Now define a domain event that inherits from it:

module Accountify
  class InvoiceVoidedEvent < Event
    belongs_to :eventable, polymorphic: true
  end
end

Step 2: Define an Event Handler Job

class EventCreatedJob
  include Sidekiq::Job

  def perform(event_id)
    event = Event.find(event_id)

    case event.type
    when "Accountify::InvoiceVoidedEvent"
      Notifier.send_invoice_voided_email(event.body["invoice_id"])
      Analytics.track_invoice_voided(event.tenant_id, event.body)

    # Add other event types here
    else
      Rails.logger.warn("Unhandled event type: #{event.type}")
    end
  end
end

Step 3: Use a Stateless Application Service

To decouple side effects, begin by creating an event and queuing a background job in the application service.

module Accountify
  module InvoiceService
    extend self

    def void(user_id:, tenant_id:, id:)
      ActiveRecord::Base.transaction do
        invoice = Invoice.find(id)
        invoice.update!(status: 'voided')

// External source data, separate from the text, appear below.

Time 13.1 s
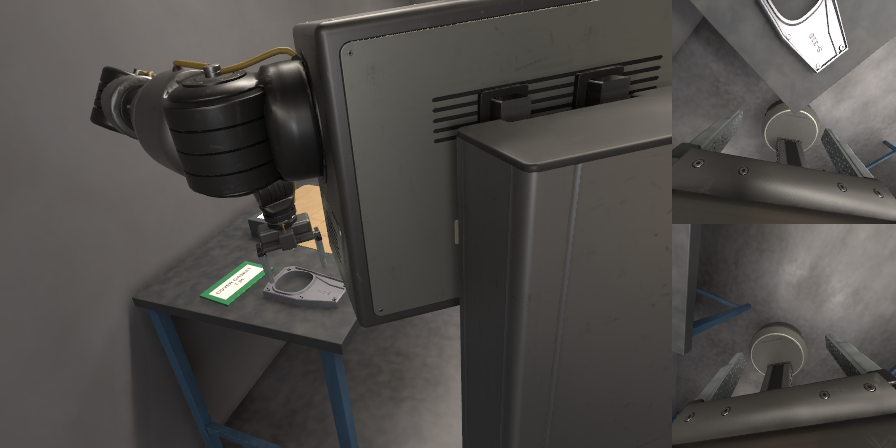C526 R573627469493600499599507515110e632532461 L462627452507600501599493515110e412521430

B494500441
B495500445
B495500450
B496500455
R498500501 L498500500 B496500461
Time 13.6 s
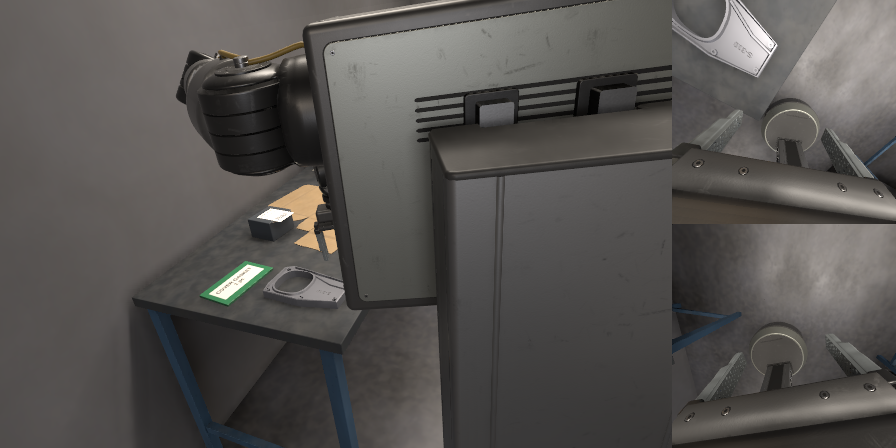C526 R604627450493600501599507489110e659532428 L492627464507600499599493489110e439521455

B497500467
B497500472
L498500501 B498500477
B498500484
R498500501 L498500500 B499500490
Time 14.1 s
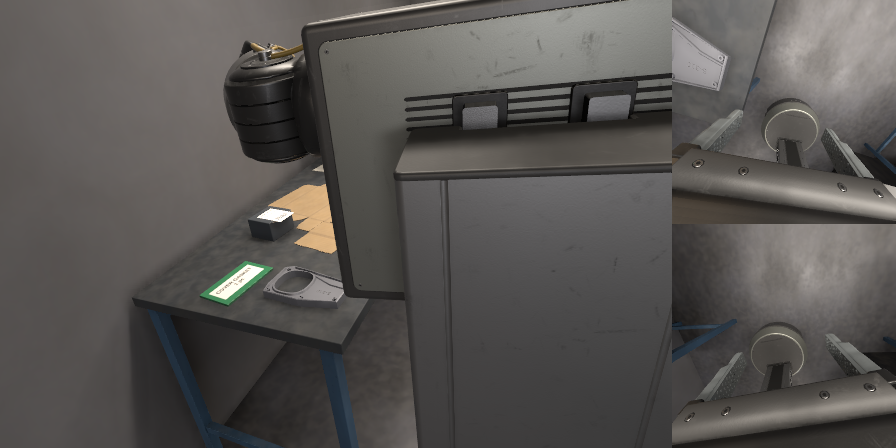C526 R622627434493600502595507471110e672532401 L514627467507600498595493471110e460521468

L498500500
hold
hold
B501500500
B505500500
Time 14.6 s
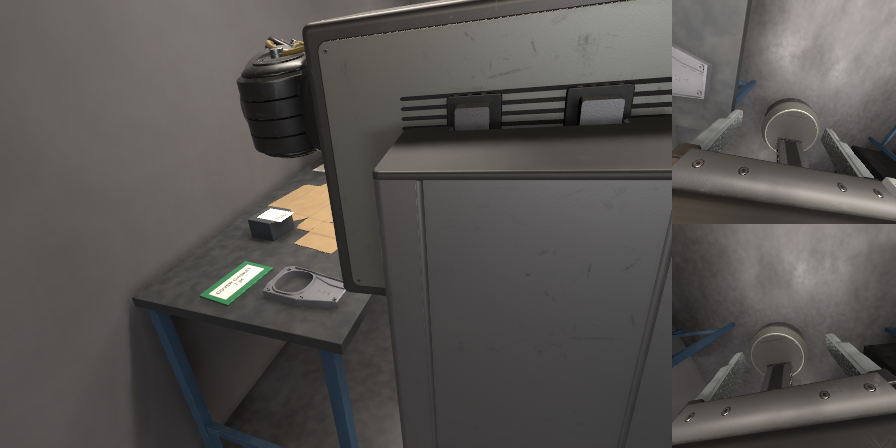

        event = InvoiceVoidedEvent.create!(
          user_id: user_id,
          tenant_id: tenant_id,
          eventable: invoice,
          body: { invoice_id: invoice.id }
        )

        EventCreatedJob.perform_async(event.id)
      end
    end
  end
end

The Transactional Outbox Pattern

The Problem: Lost or Inconsistent Events

If you update a record and publish a message in two separate steps, you risk:

  • Saving the record but losing the message
  • Sending the message but rolling back the record

This leads to inconsistent state between systems.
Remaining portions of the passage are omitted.